Not rtft but came on to strongly disagree with this. Getting a diagnosis can take a few years. And support needs can change in the meantime. It's common for kids to manage at primary school and then struggle as social demands increase in secondary.
There's a big advantage to having the diagnosis in place before the support needs become apparent.

worriedandannoyed · 19/03/2023 17:26

This was my daughter.

She's now a teenager with meant health issues and anxiety and related to not being diagnosed. The change was so sudden when she started secondary school, she went from being fine to not coping. I'd consider getting her seen as early as possible if I were you

Londonwriter · 19/03/2023 21:52

Joining the thread, as we have something similar with DS2 (age 3).

I joke that we have one DS who toe walks, lines up cars, hand flaps, is completely rigid/oppositional/inflexible, a picky eater, who refuses to wear gloves, and is obsessed with car/trains/lifts… And our other DS is autistic.

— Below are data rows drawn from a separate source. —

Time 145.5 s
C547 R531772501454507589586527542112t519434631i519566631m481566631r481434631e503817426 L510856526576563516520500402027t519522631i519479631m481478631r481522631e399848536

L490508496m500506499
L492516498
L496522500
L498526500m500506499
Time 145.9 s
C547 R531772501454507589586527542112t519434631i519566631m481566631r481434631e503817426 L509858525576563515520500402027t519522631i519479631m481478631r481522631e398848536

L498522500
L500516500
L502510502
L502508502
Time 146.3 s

DS2 is extremely sociable, potty trained easily, socially copies other children, and started talking at a year old, but he displays all the behaviours above. Everyone thinks DS2 is neurotypical, but - in practice - he’s actually more picky and inflexible than DS1.

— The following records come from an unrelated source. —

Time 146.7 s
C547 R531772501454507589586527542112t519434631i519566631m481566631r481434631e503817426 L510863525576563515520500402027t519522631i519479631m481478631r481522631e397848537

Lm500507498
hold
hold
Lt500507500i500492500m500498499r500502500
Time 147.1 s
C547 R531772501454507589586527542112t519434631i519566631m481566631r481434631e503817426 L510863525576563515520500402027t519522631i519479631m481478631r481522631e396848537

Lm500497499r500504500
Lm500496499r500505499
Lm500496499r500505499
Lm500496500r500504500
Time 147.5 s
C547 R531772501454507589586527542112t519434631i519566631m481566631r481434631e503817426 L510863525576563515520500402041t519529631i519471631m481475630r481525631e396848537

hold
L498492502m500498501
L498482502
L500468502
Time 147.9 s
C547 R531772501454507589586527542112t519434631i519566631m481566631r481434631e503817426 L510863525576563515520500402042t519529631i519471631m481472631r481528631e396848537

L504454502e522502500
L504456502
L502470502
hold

DS1 (age 6) is significantly affected by his autism. He had a slight speech delay, didn’t toilet train until he was four, was expelled from kindergarten for behavioural issues, and his current school are getting an EHCP. But he was a much less picky eater than DS2 at his current age, and he had (and still has) a much wider range of interests. Also, DS1 has never lined up toys.

I don’t know if it’s possible that DS2 is autistic and we won’t know until he gets to 9+ years old? Or whether we’re just oversensitive to autistic traits as we have one autistic DS?

Divorcedalongtime · 19/03/2023 22:10

worriedandannoyed · 19/03/2023 17:26

This was my daughter.

She's now a teenager with meant health issues and anxiety and related to not being diagnosed. The change was so sudden when she started secondary school, she went from being fine to not coping. I'd consider getting her seen as early as possible if I were you

Exactly like my daughter (I posted above) seems quite common tk but the wall when moving up tk secondary

Drifta · 19/03/2023 23:38

@Londonwriter yes it's really hard. We also have another child who has been asked if he is autistic by about 3 or 4 different people.

I am not sure if having an autistic child already makes us over-sensitive or under-sensitive to the signs. Maybe it's both, at the same time! But statistically having an autistic sibling does significantly shift the odds in favour of DS2 being autistic too. That should lower the bar on your suspicions, and it will make it more likely that an HCP would agree to refer for assessment. Except... I do think with mine he is just very anxious, and he lives in a smaller world because of his sibling so he doesn't get "normal" amounts of loud noises, crowds, surprises etc.